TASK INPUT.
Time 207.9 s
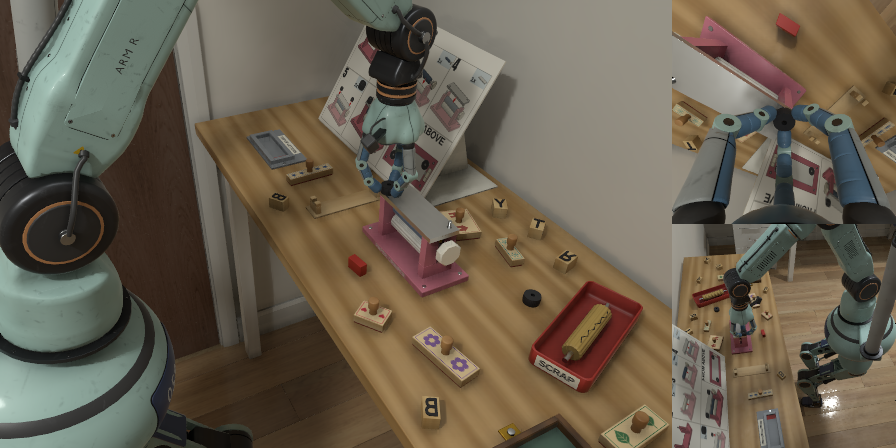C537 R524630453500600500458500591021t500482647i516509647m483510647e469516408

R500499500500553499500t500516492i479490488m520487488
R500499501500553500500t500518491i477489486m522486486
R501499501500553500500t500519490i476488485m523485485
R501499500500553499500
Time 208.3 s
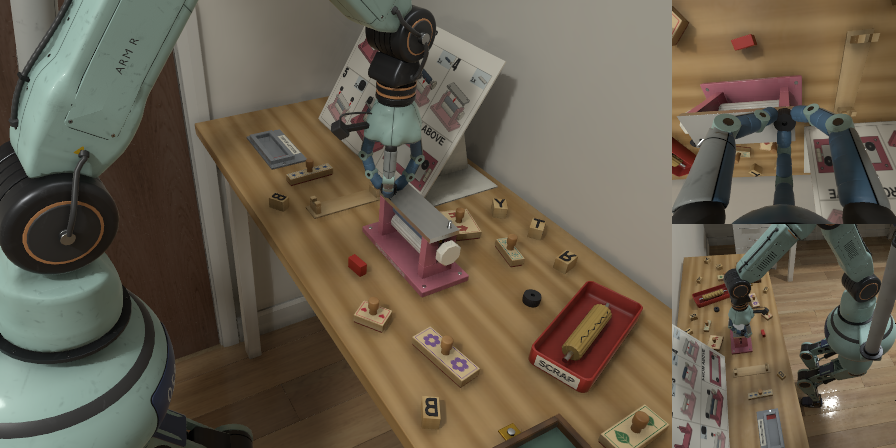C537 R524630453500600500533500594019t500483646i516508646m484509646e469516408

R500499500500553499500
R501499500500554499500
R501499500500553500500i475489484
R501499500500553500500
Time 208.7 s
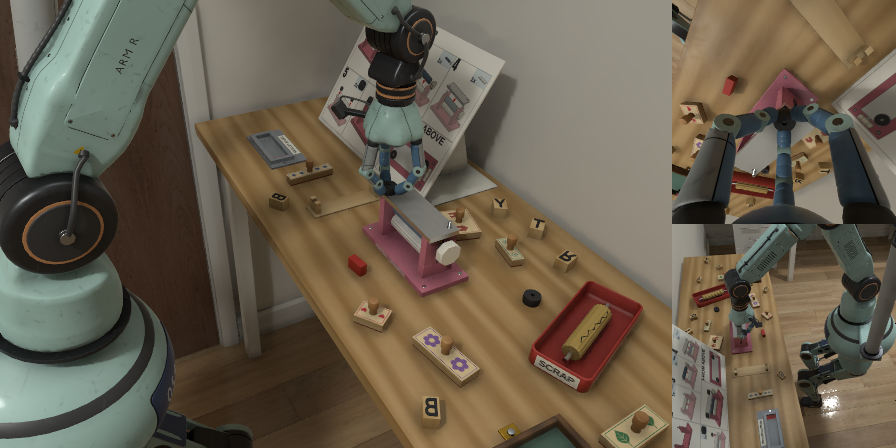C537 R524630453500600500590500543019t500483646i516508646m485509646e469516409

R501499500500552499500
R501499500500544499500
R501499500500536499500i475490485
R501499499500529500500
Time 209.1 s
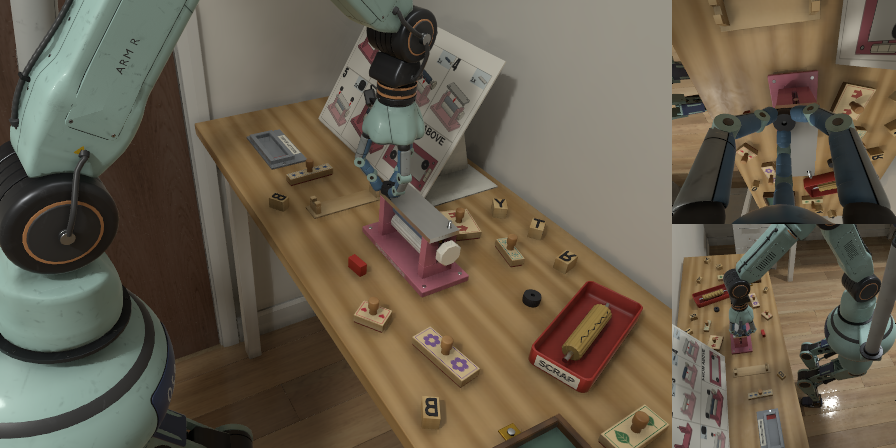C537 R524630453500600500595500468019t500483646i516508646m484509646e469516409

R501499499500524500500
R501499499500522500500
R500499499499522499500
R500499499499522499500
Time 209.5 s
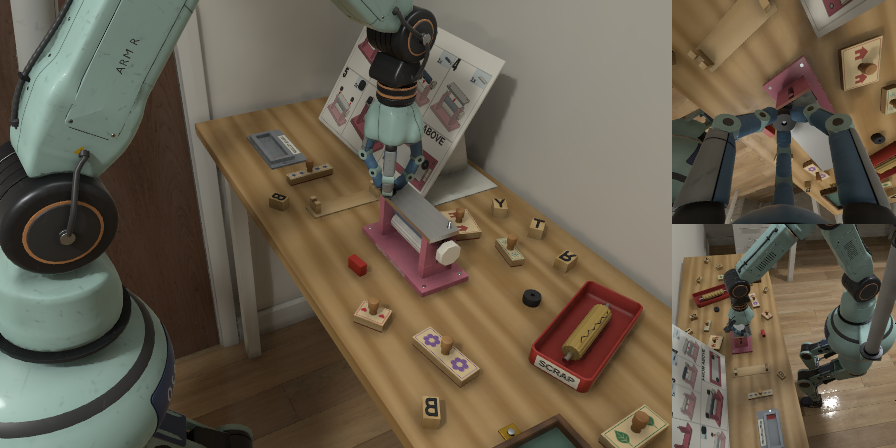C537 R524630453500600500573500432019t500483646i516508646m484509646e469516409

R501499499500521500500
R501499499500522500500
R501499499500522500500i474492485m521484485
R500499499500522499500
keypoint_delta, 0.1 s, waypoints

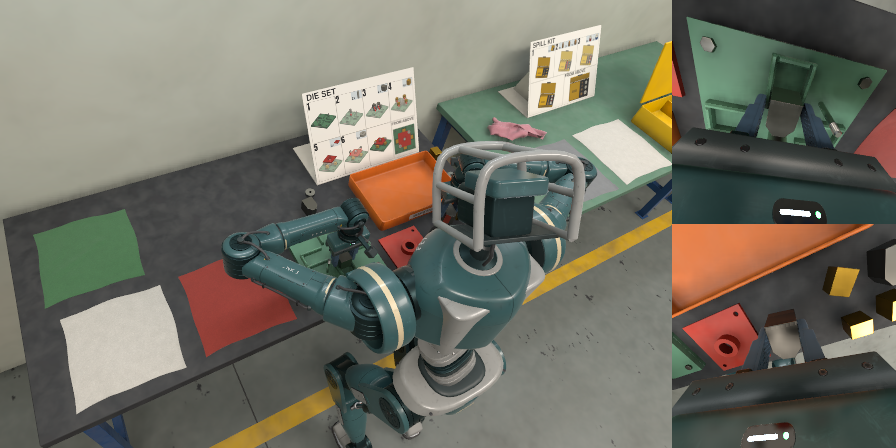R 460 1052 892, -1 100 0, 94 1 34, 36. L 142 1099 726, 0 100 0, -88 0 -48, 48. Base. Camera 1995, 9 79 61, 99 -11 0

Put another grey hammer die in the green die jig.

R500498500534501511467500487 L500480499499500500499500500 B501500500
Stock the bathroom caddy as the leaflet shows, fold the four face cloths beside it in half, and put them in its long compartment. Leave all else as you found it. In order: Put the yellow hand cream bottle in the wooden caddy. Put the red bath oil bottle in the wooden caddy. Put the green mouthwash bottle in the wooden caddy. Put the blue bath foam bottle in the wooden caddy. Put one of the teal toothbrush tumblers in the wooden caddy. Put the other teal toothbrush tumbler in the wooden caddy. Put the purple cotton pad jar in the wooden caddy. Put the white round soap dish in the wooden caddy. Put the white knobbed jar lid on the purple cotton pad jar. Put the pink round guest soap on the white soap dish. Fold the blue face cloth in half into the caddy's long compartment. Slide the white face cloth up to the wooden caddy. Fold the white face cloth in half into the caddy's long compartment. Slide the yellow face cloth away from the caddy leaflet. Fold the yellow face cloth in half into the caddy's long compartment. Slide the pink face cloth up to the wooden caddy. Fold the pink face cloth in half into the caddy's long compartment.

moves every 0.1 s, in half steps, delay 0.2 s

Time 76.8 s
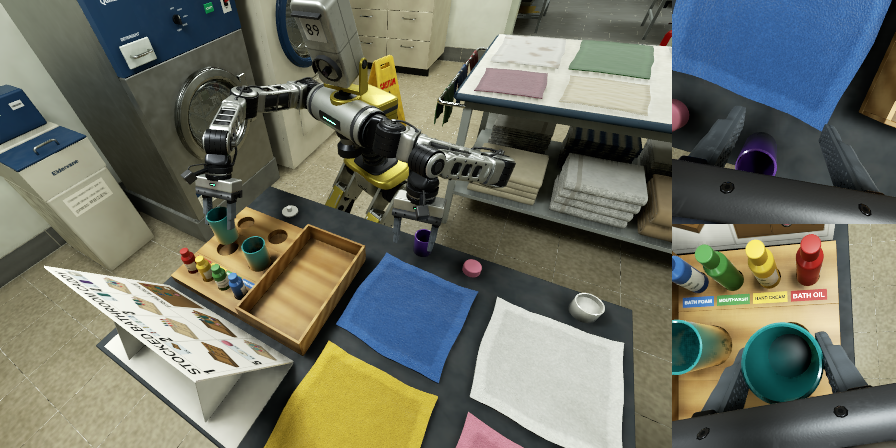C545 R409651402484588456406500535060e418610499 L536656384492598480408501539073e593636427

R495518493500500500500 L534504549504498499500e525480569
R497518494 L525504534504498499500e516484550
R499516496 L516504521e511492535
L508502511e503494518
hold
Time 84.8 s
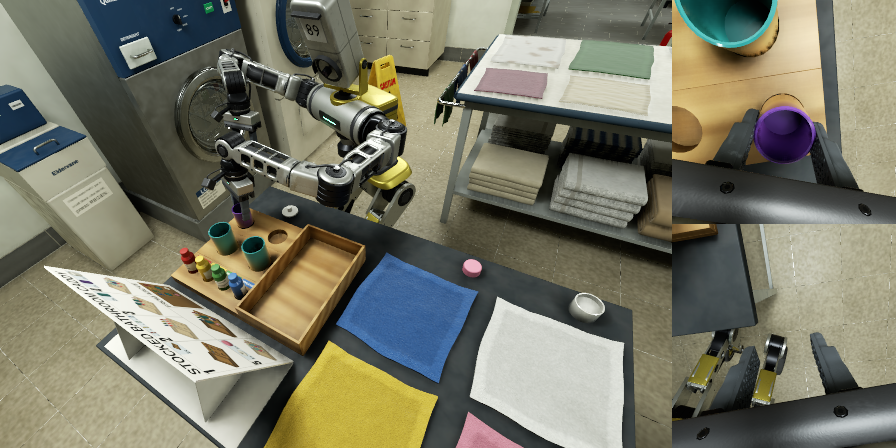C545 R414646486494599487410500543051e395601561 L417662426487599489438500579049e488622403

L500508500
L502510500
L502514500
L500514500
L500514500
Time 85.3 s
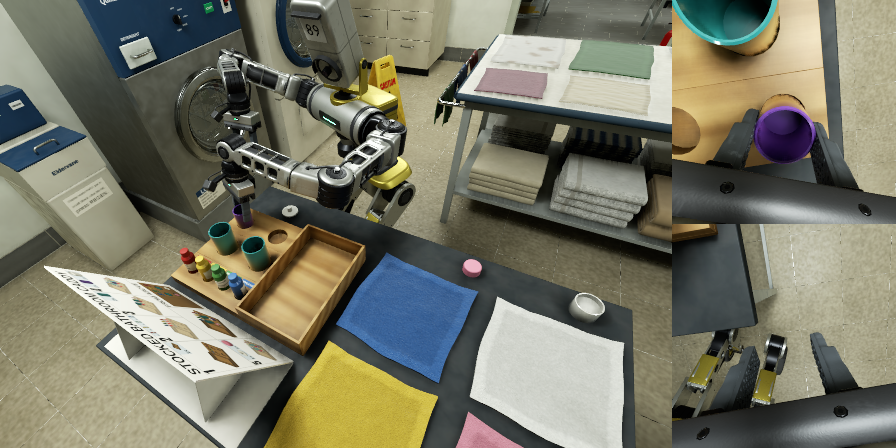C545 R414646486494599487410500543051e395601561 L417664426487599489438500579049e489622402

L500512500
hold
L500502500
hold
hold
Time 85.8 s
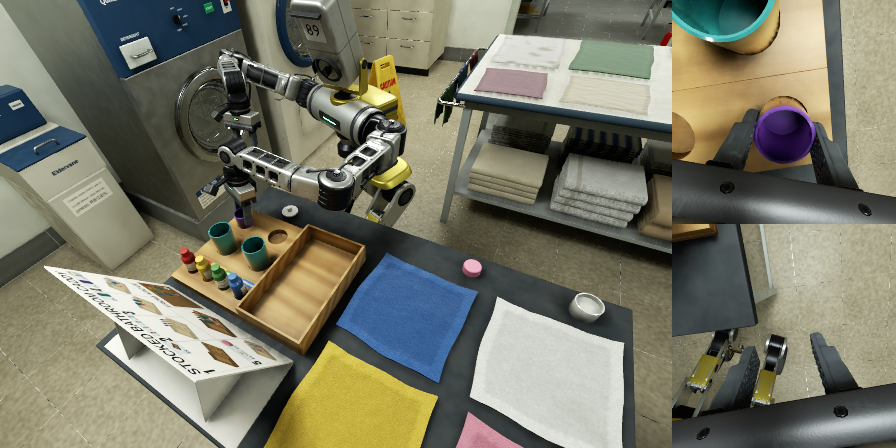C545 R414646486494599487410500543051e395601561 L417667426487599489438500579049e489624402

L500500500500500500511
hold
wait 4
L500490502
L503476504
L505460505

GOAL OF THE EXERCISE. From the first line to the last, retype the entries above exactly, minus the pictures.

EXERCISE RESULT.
Time 207.9 s
C537 R524630453500600500458500591021t500482647i516509647m483510647e469516408

R500499500500553499500t500516492i479490488m520487488
R500499501500553500500t500518491i477489486m522486486
R501499501500553500500t500519490i476488485m523485485
R501499500500553499500
Time 208.3 s
C537 R524630453500600500533500594019t500483646i516508646m484509646e469516408

R500499500500553499500
R501499500500554499500
R501499500500553500500i475489484
R501499500500553500500
Time 208.7 s
C537 R524630453500600500590500543019t500483646i516508646m485509646e469516409

R501499500500552499500
R501499500500544499500
R501499500500536499500i475490485
R501499499500529500500
Time 209.1 s
C537 R524630453500600500595500468019t500483646i516508646m484509646e469516409

R501499499500524500500
R501499499500522500500
R500499499499522499500
R500499499499522499500
Time 209.5 s
C537 R524630453500600500573500432019t500483646i516508646m484509646e469516409

R501499499500521500500
R501499499500522500500
R501499499500522500500i474492485m521484485
R500499499500522499500
keypoint_delta, 0.1 s, waypoints

R 460 1052 892, -1 100 0, 94 1 34, 36. L 142 1099 726, 0 100 0, -88 0 -48, 48. Base. Camera 1995, 9 79 61, 99 -11 0

Put another grey hammer die in the green die jig.

R500498500534501511467500487 L500480499499500500499500500 B501500500
Stock the bathroom caddy as the leaflet shows, fold the four face cloths beside it in half, and put them in its long compartment. Leave all else as you found it. In order: Put the yellow hand cream bottle in the wooden caddy. Put the red bath oil bottle in the wooden caddy. Put the green mouthwash bottle in the wooden caddy. Put the blue bath foam bottle in the wooden caddy. Put one of the teal toothbrush tumblers in the wooden caddy. Put the other teal toothbrush tumbler in the wooden caddy. Put the purple cotton pad jar in the wooden caddy. Put the white round soap dish in the wooden caddy. Put the white knobbed jar lid on the purple cotton pad jar. Put the pink round guest soap on the white soap dish. Fold the blue face cloth in half into the caddy's long compartment. Slide the white face cloth up to the wooden caddy. Fold the white face cloth in half into the caddy's long compartment. Slide the yellow face cloth away from the caddy leaflet. Fold the yellow face cloth in half into the caddy's long compartment. Slide the pink face cloth up to the wooden caddy. Fold the pink face cloth in half into the caddy's long compartment.

moves every 0.1 s, in half steps, delay 0.2 s

Time 76.8 s
C545 R409651402484588456406500535060e418610499 L536656384492598480408501539073e593636427

R495518493500500500500 L534504549504498499500e525480569
R497518494 L525504534504498499500e516484550
R499516496 L516504521e511492535
L508502511e503494518
hold
Time 84.8 s
C545 R414646486494599487410500543051e395601561 L417662426487599489438500579049e488622403

L500508500
L502510500
L502514500
L500514500
L500514500
Time 85.3 s
C545 R414646486494599487410500543051e395601561 L417664426487599489438500579049e489622402

L500512500
hold
L500502500
hold
hold
Time 85.8 s
C545 R414646486494599487410500543051e395601561 L417667426487599489438500579049e489624402

L500500500500500500511
hold
wait 4
L500490502
L503476504
L505460505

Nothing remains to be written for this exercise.